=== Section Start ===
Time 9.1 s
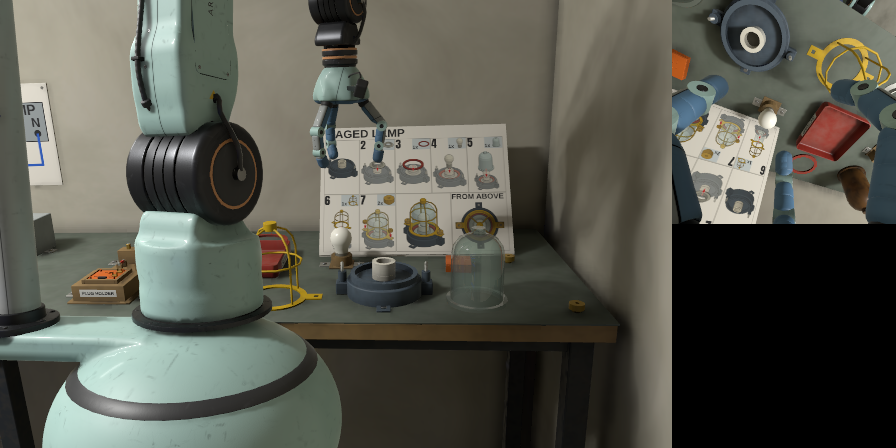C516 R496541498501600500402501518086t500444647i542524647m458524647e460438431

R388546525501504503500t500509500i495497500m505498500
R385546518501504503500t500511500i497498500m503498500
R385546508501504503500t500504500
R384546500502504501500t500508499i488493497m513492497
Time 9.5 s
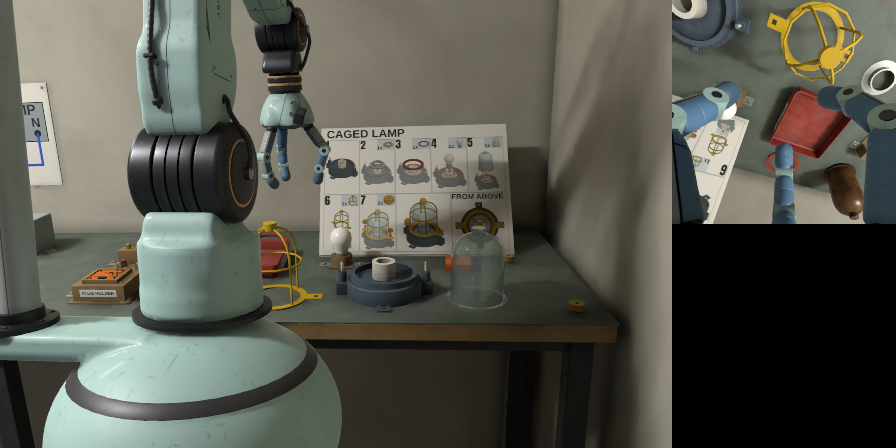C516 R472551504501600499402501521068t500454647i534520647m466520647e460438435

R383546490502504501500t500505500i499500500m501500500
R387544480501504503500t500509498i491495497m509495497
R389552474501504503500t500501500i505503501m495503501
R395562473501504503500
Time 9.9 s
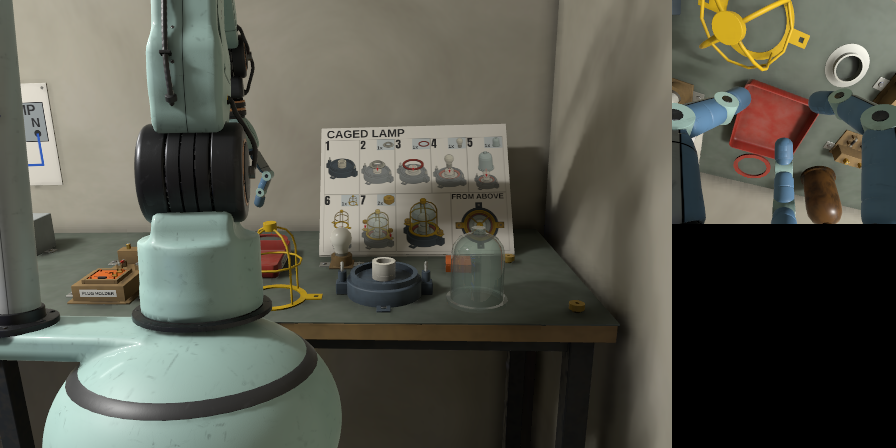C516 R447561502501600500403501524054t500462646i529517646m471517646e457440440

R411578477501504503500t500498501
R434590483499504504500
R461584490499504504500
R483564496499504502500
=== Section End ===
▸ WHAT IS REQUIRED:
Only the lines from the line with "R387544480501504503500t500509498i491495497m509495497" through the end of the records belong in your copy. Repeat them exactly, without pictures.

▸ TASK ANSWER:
R387544480501504503500t500509498i491495497m509495497
R389552474501504503500t500501500i505503501m495503501
R395562473501504503500
Time 9.9 s
C516 R447561502501600500403501524054t500462646i529517646m471517646e457440440

R411578477501504503500t500498501
R434590483499504504500
R461584490499504504500
R483564496499504502500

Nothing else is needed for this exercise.